In other words, behind (or more accurately, next to) almost every touchdown-cheering, beer-drinking, buffalo wing-eating male Super Bowl viewer, there's a woman who's also following every sack and fumble, rooting for her team -- and watching the same ads.
Over the past decade, the gender gap in the Super Bowl audience has narrowed from 14 percentage points in 2002 to last year's 54%-46% breakdown, according to Sports Business Daily. To put the significance of last year's 51 million female viewers in perspective, compare it with the 39 million total audience for the 2012 Academy Awards, an event that has traditionally been termed "the Super Bowl for Women."
Add the fact that 55% of women report that they watch regular season football, and that women account for more than 20% of all fantasy football players and it's clear that the football gender paradigm has shifted.
The NFL certainly seems to have acknowledged as much. In the past decade it has launched several female-centric marketing and outreach programs, including coaching clinics and donning pink during breast-cancer awareness month. And just last August, the NFL launched its biggest marketing campaign to date focused on women with the "It's My Team" women's fan gear promotion.
Clearly, the NFL has adjusted its marketing strategy to fit its new audience dynamic. The question is, do Super Bowl advertisers need to do so as well?
The debate over the supposed gender gap in Super Bowl advertising has become a pre-Bowl perennial, with industry pundits postulating that Super Bowl advertisers are missing the boat on targeting women. Pointing to the statistic that women are the primary decision makers on 85% of household purchases, the experts theorize that women feel ignored by marketers during Super Bowl, and even worse, are offended by the content of Super Bowl ads for whom the target audience appears to be the members of your local Sigma Nu chapter.
But after a year in which "Fifty Shades of Grey" racked up a half a billion dollars in gross sales, pole-dancing classes went mainstream and "Magic Mike" was a multiplex marvel, is this conventional wisdom perhaps more quaint than qualified?
Straight to the source
To find out, PHD Media went right to the source, asking 1,000 women and men ages 18-59 to step into our Super Bowl Confessional, where we learned that when it comes to the Super Bowl, men and women are reading from the same playbook in a lot of areas:
- While the male/female breakdown on intent to watch is balanced at 88/84%, more women (46%) than men (36%) plan to share ads they like on social media. The same goes for watching ads online, with 55% of women saying they do vs. 47% of men.
- Both men (76%) and women (68%) ranked wit and humor as the No. 1 attribute that makes a Super Bowl enjoyable. As a result, both sexes claimed the same two favorite spots from the 2012 game: Doritos' "Man's Best Friend" and Honda's "Matthew's Day Off."

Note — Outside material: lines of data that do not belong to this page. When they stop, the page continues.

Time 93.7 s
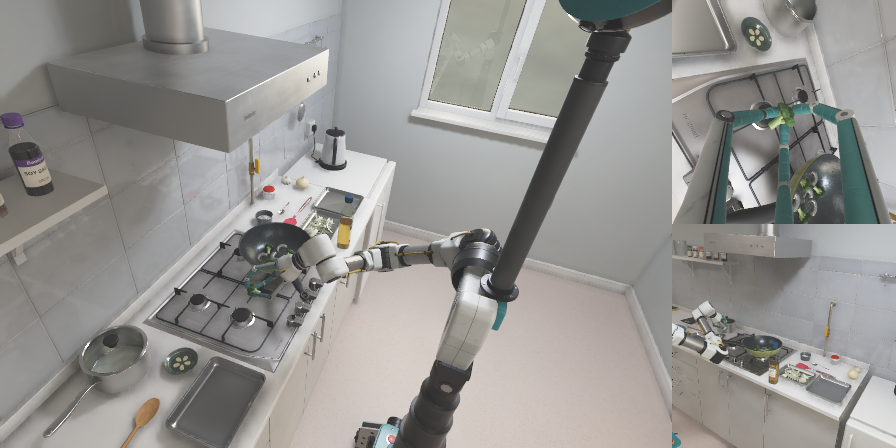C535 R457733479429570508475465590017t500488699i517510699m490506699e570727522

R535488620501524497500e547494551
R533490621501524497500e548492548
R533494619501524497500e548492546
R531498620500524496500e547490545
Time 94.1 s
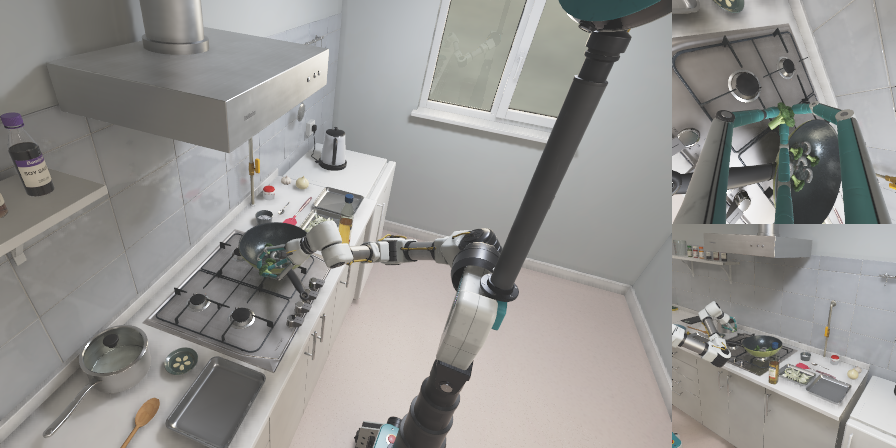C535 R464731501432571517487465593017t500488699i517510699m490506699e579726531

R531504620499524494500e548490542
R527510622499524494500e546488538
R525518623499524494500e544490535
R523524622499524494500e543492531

- "Man's Best Friend" benefited from also including the No. 2 attribute for women: cute animals. However, animal instincts of a different nature claimed this slot among men, who ranked sexy imagery and innuendo as their second-favorite attribute.
- But don't think this means that women don't want to see sexy ads. As a matter of fact, 69% of women 18-59 and 74% of women 18-34 told us that they like the sexy imagery in Super Bowl advertising (compared with 85% of men -- which makes us wonder if the other 15% understood the question.)
- And countering the claim that Super Bowl advertisers are ignoring or offending female fans, nearly half of all female respondents said they see the ads as targeting women and/or both genders.
This is not to say that female respondents have no complaints about sexual content in Super Bowl ads. In what could best be described as a call for equal opportunity for the sexes, the women in our survey said they want to see more sexy men in Super Bowl ads. When asked why, many said this type of imagery is everywhere today, including in their favorite TV shows, so "they've come to expect it," it's "all in good fun" and "gets their attention."
Or maybe it's just the combined influence of Christian Grey and "Magic Mike."
So here's our advice to Super Bowl advertisers: Let the pundits continue to wax hysterical about the Super Bowl advertising gender gap. Concentrate on relevant messages delivered in a funny or sexy way -- preferably with an animal or two in the mix -- you'll connect with women watching the game. They can be your biggest advocates of your advertising online and through social media. Focus on engaging and re-engage with female fans -- perhaps with more laughter, a sexy man . . . or 10.